Matt Harbison - April 3, 2016, 8:15 p.m.
# HG changeset patch
# User Matt Harbison <matt_harbison@yahoo.com>
# Date 1459708994 14400
#      Sun Apr 03 14:43:14 2016 -0400
# Branch stable
# Node ID 63ce31ee0e582bc25327b27c0584445b28a90686
# Parent  2d39f987f0bacc39a8319cb6c84b2d38c1991028
verify: don't init a new subrepo when a missing one is referenced (issue5128)

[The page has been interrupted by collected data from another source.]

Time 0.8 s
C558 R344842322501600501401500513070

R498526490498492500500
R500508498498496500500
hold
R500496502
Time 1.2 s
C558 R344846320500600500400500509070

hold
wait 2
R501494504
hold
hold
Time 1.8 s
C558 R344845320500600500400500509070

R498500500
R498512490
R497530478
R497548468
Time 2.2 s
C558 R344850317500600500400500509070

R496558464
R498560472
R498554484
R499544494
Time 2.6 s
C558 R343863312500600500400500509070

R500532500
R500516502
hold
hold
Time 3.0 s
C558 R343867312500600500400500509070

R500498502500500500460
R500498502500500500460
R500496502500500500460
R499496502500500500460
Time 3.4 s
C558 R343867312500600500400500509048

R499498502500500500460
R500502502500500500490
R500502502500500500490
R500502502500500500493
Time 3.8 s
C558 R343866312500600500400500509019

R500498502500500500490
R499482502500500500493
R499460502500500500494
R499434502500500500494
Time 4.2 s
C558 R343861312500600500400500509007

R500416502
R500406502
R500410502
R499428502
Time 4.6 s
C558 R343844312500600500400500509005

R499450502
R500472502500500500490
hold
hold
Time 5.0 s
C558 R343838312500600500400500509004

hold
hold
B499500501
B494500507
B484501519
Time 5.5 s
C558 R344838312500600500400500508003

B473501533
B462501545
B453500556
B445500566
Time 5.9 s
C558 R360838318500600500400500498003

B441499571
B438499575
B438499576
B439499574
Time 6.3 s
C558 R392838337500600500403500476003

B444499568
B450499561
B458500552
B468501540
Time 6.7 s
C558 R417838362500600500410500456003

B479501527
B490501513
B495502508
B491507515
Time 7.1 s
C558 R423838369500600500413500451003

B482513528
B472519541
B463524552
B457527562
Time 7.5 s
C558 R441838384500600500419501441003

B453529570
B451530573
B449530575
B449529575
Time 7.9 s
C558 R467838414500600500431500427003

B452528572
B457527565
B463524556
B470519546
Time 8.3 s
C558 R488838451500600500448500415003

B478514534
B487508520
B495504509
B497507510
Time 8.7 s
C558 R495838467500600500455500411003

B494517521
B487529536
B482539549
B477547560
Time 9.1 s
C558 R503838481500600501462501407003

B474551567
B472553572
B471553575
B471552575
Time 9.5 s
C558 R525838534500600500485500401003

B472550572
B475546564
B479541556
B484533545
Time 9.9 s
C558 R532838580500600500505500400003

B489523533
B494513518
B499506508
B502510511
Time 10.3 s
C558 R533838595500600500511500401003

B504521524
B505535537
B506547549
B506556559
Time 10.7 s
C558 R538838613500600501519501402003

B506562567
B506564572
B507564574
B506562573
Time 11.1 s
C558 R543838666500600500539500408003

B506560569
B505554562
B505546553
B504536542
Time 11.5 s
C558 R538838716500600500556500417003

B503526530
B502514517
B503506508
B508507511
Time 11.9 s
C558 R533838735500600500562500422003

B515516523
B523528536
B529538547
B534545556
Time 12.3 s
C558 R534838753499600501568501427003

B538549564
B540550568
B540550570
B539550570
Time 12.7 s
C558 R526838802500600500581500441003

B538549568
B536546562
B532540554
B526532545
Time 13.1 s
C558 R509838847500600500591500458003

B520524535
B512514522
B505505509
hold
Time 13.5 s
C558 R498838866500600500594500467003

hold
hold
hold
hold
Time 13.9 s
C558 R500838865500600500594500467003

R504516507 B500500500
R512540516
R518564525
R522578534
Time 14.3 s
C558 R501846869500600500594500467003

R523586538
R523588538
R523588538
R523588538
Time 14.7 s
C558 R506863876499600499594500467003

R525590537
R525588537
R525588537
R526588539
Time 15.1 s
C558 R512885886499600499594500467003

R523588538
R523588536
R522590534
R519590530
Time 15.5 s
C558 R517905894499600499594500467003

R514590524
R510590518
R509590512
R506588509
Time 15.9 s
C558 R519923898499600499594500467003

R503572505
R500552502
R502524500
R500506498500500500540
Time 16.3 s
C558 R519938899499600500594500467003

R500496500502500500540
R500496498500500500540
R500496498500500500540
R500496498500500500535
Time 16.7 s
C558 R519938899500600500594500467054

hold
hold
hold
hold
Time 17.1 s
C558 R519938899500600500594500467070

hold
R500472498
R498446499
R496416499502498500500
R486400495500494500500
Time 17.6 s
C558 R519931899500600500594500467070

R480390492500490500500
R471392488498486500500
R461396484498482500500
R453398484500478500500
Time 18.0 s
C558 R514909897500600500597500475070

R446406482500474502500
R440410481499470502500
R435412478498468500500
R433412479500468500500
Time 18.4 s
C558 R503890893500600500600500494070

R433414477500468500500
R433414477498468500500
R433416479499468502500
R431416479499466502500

Initializing a subrepo when one doesn't exist is the right thing to do when the
parent is being updated, but in few other cases.  Unfortunately, there isn't
enough context in the subrepo module to distinguish this case.  This same issue
can be caused with other subrepo aware commands, so there is a general issue
here beyond the scope of this fix.

A simpler attempt I tried was to add an '_updating' boolean to localrepo, and
set/clear it around the call to mergemod.update() in hg.updaterepo().  That
mostly worked, but doesn't handle the case where archive will clone the subrepo
if it is missing.  (I vaguely recall that there may be other commands that will
clone if needed like this, but certainly not all do.  It seems both handy, and a
bit surprising for what should be a read only operation.  It might be nice if
all commands did this consistently, but we probably need Angel's subrepo caching
first, to not make a mess of the working directory.)

It was suggested in the bug discussion to skip looking at the subrepo links
unless -S is specified.  I don't really like that idea because missing a subrepo
or (less likely, but worse) a corrupt .hgsubstate is a problem of the parent
repo when checking out a revision.  The -S option seems like a better fit for
functionality that would recurse into each subrepo and do a full verification.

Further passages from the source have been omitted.